When looking at the probabilities of the individual samples separately, it is clear that something odd is happening. The probability distribution for sample2 seems ok-ish, with a wide range. However, for both sample1 and 3, their probability peaks at around ~0.4.
Next, I compared the probability of each sample vs the others:
Seeing this, it is obvious that something odd is going on. Higher probabilities of assigning a cell to sample2 correlates with lower probabilities of assigning them to samples 1 or 3. However, the probabilities to assign a cell to sample1 or sample3 are clearly correlated. That's probably why they cannot go beyond ~0.4.
Why could this be happening? Are these antibodies wrong? Is their sequence too similar?
When looking at the counts (log transformed) the picture is similar:
Summary of sampleX_cnts
:
sample1_cnts
Min. 1st Qu. Median Mean 3rd Qu. Max.
0.000 1.663 1.813 1.786 1.929 4.444
sample2_cnts
Min. 1st Qu. Median Mean 3rd Qu. Max.
0.000 1.342 1.505 1.569 1.778 4.721
sample3_cnts
Min. 1st Qu. Median Mean 3rd Qu. Max.
0.000 1.255 1.431 1.443 1.613 4.107
Histogram:
Sample counts vs (max) probability:
Sample counts vs (sample's) probability:
Surprisingly, only the counts for sample2 correlate nicely with the probability of assigning a cell to that sample.
Samples' 1&3 counts are not apparently correlated to their assigning probability. They are mostly a flat line with somewhat higher counts at higher probabilities, but nothing clear as in sample2.
Sample X counts vs sample Y counts:
Comparing directly the log-transformed counts between samples doesn't show any clear pattern. In all cases there is a "shared blob" and a "sample-exclusive peak". Nothing in these plots screams a clear reason why the assignment probabilities of sample1 and sample3 are so strongly correlated, as the cells with highest counts values of either sample has more moderate counts for the other.
Can somebody enlighten me of what is going on here?
What is the expected result of using 3 separate antibodies on 3 separate samples?

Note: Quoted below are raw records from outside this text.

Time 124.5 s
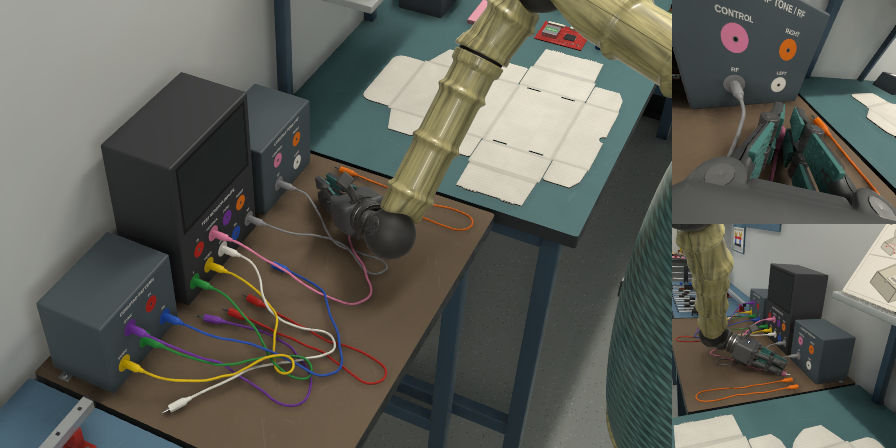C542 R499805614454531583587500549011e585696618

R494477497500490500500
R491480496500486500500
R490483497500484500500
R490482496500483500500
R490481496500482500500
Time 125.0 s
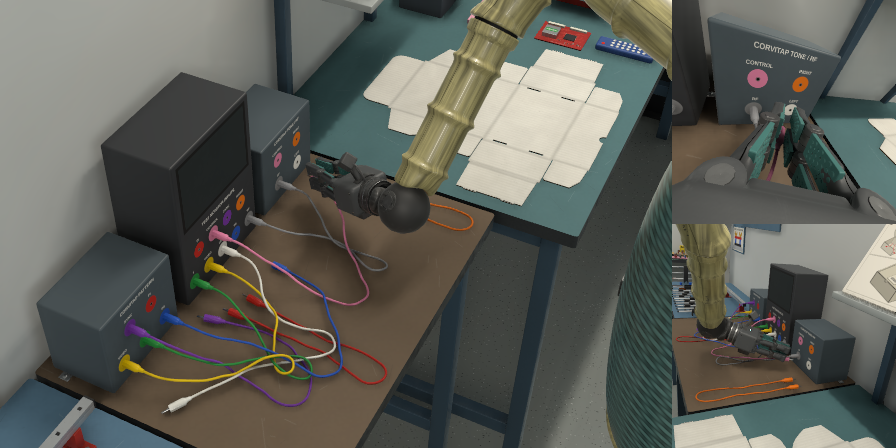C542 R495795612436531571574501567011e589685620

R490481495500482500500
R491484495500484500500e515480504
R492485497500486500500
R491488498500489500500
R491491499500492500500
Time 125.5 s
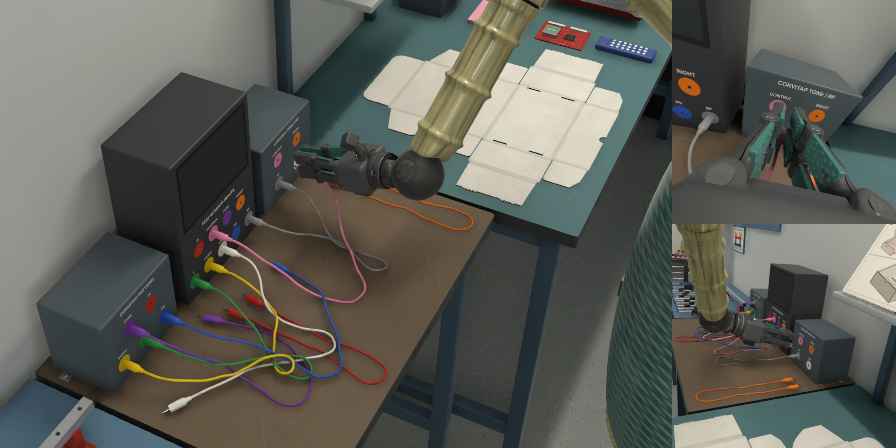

I also did a "naive" run of cellranger count
and explored the resulting filtered_feature_bc_matrix.h5
(25k cells with >500 counts) file with Seurat and this is what I got:
A number of cells have very high (raw) counts for a single antibody.
However, when calculating the percentage of abundance of each of the 3 antibodies in each cell, most cells detect a mixture of all 3 antibodies. Some cells even have an almost 50%-50% split between two antibodies.

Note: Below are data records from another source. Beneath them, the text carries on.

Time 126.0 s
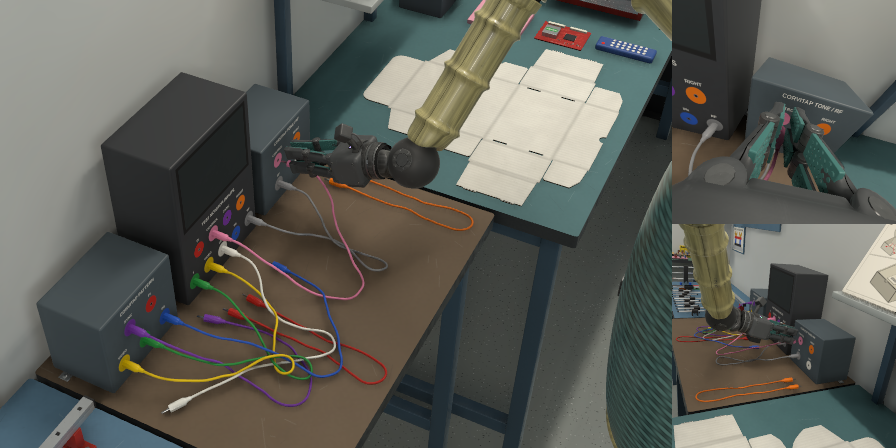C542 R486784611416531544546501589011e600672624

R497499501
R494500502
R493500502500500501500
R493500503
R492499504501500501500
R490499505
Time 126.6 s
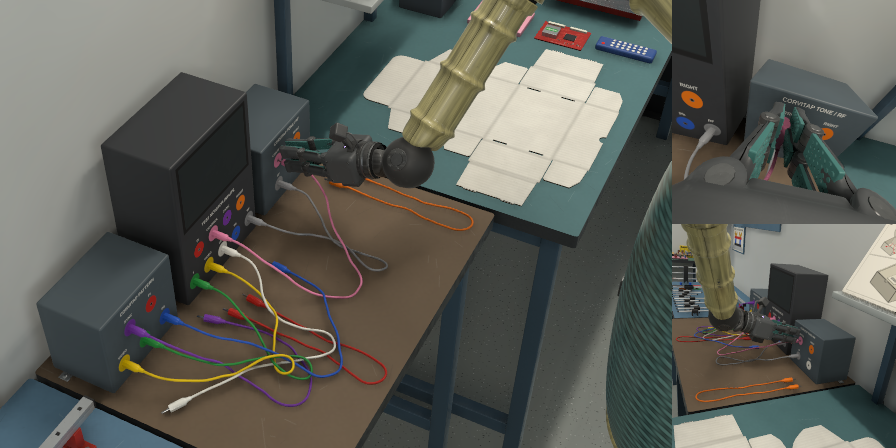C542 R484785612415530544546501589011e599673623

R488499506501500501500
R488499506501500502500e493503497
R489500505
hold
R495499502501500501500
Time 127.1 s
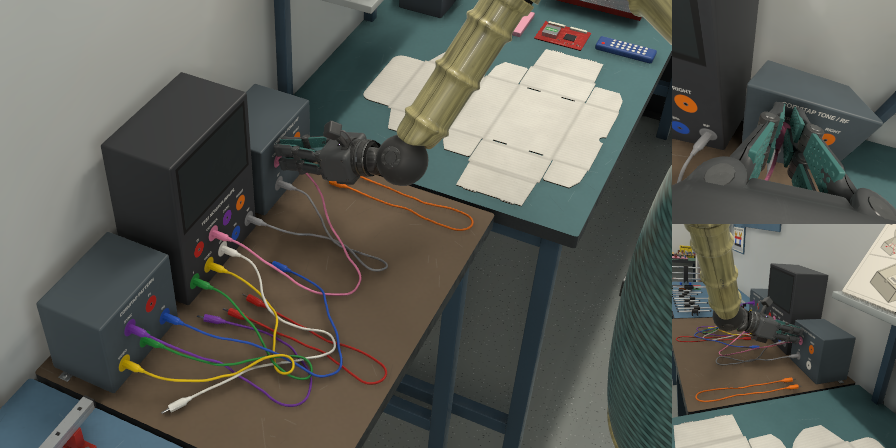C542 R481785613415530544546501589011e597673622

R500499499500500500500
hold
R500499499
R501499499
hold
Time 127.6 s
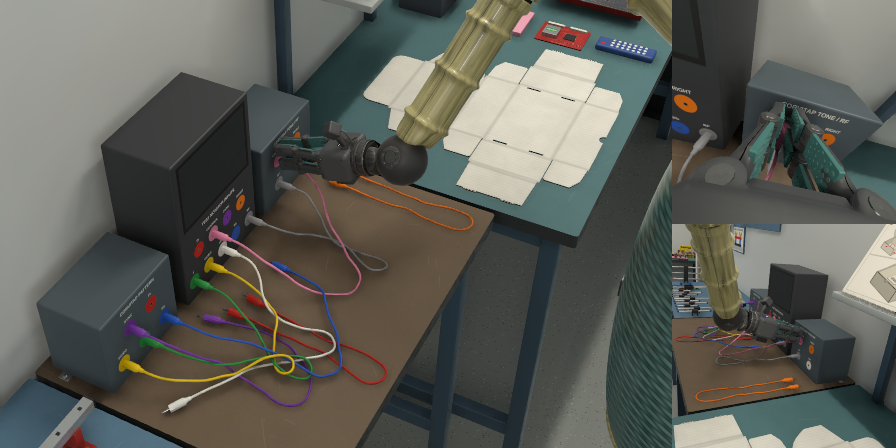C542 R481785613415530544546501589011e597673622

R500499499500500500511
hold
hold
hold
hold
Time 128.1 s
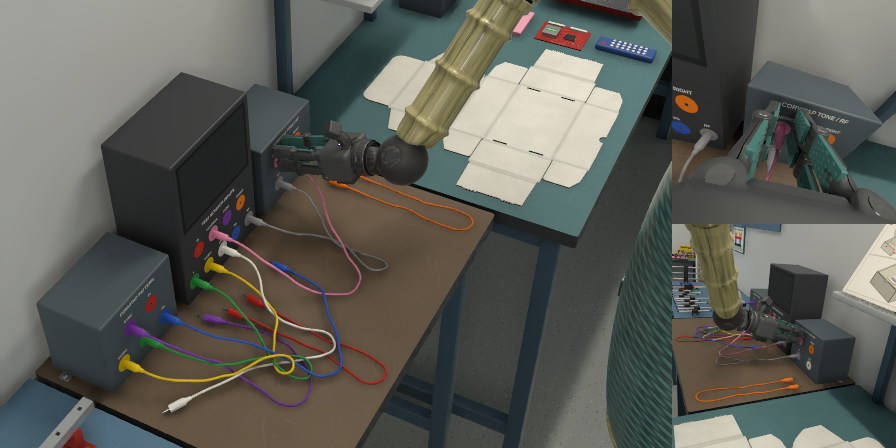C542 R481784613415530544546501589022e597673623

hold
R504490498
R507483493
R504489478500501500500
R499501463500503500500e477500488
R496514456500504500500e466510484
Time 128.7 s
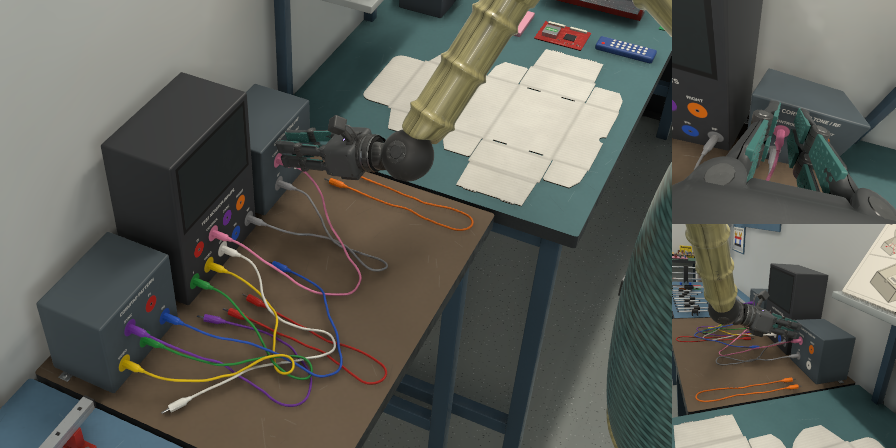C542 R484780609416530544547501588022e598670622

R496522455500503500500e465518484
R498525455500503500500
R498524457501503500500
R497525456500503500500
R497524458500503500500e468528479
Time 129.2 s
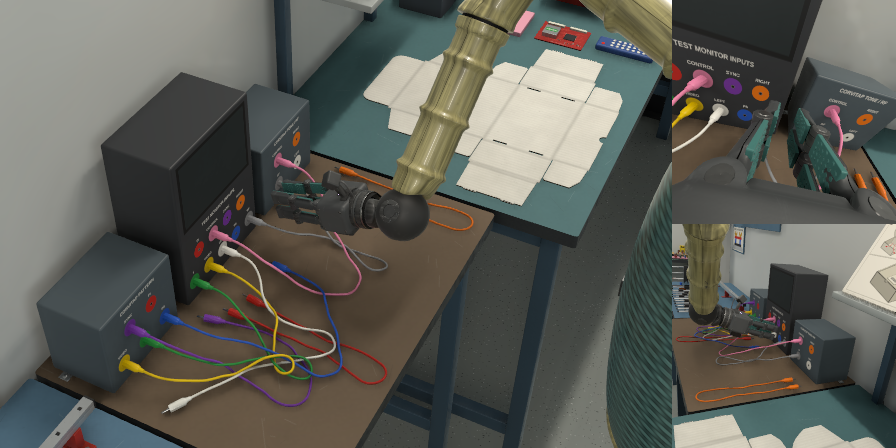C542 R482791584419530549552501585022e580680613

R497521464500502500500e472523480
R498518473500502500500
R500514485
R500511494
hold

edit: Using stricter filters restricting the analysis to 15k cells with >1000 counts and >500 features show exactly the same:
Is this the expected result of using TotalSeq-B, or did something go wrong in the lab? (this is my first time analyzing results using this technology, I don't know what to expect). Why are there so many reads of antibodies that shouldn't be present on all cells/samples?
Are the results of TotalSeq "normal" and I am just using cellranger multi
wrong? Do you see where are my parameters wrong? Why are the antibodies for samples 1&3 detected at such similar rates? Is there a typo in the antibody sequence?
Is cellranger multi
the right tool for this job or should I just use cellranger count
and use Seurat's functions like HTODemux
?
Thanks in advance
edit: I have added context for the .h5 file used, updated the 2 associated antibody counts figures to reflect the number of cells used, and added a new figure using a stricter cell filtering.
Can you put a threshold on total cell count before the last plots? I suspect the "middle" of the simplex is poisoned by background barcodes with few UMI.
Hi, the last plots were generated using the
filtered_feature_bc_matrix.h5
file. It contains 25k cells with >500 counts. I have updated the post and figures to clearly reflect the number of cells involved.I have also generated a new figure using a stricter filter ( >1000 counts & >500 features) with 15k cells and the resulting figure is basically the same: Good/decent quality cells have mixed proportions of all 3 antibodies. Is this TotalSeq-B intended result?